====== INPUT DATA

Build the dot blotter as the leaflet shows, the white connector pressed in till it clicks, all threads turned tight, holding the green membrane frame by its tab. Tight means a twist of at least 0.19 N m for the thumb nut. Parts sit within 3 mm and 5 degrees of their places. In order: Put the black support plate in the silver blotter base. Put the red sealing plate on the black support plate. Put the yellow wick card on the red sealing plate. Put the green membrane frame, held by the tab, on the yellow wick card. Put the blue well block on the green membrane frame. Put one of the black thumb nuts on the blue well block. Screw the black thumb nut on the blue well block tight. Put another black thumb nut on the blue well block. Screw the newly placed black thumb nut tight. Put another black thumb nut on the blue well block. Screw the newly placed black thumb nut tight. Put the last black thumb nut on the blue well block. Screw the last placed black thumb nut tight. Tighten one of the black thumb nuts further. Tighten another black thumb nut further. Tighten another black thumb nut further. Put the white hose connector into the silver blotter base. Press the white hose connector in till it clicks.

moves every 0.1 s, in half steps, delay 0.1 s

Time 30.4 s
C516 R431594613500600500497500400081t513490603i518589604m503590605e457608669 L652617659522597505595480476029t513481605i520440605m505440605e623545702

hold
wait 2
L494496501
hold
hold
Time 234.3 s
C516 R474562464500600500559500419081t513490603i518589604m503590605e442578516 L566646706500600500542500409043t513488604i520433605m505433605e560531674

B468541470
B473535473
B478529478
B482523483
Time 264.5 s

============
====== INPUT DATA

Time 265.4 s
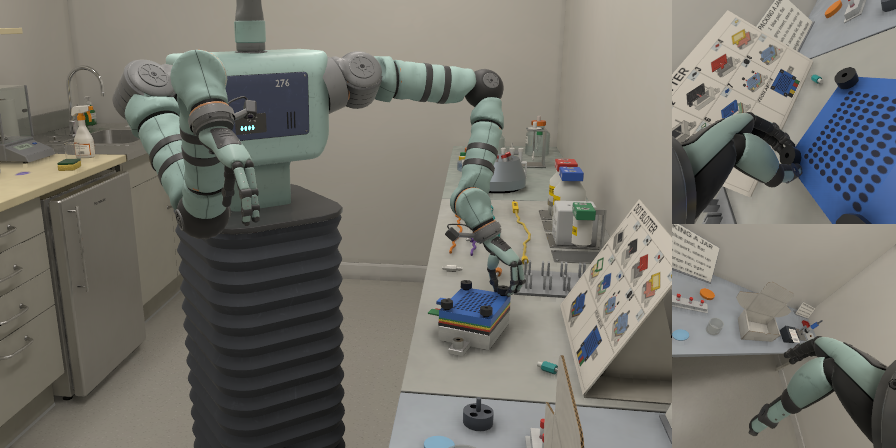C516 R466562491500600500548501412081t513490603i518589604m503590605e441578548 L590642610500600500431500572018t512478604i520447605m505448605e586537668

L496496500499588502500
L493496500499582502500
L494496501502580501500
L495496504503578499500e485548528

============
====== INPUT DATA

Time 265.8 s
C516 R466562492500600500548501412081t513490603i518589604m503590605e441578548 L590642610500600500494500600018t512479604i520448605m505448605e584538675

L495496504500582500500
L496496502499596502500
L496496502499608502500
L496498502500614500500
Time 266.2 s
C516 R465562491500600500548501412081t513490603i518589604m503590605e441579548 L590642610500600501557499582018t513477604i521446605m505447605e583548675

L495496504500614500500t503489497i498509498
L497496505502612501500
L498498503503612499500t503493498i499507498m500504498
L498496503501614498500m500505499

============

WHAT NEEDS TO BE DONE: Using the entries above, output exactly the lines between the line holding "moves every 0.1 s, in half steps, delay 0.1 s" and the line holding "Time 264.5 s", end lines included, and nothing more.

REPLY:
moves every 0.1 s, in half steps, delay 0.1 s

Time 30.4 s
C516 R431594613500600500497500400081t513490603i518589604m503590605e457608669 L652617659522597505595480476029t513481605i520440605m505440605e623545702

hold
wait 2
L494496501
hold
hold
Time 234.3 s
C516 R474562464500600500559500419081t513490603i518589604m503590605e442578516 L566646706500600500542500409043t513488604i520433605m505433605e560531674

B468541470
B473535473
B478529478
B482523483
Time 264.5 s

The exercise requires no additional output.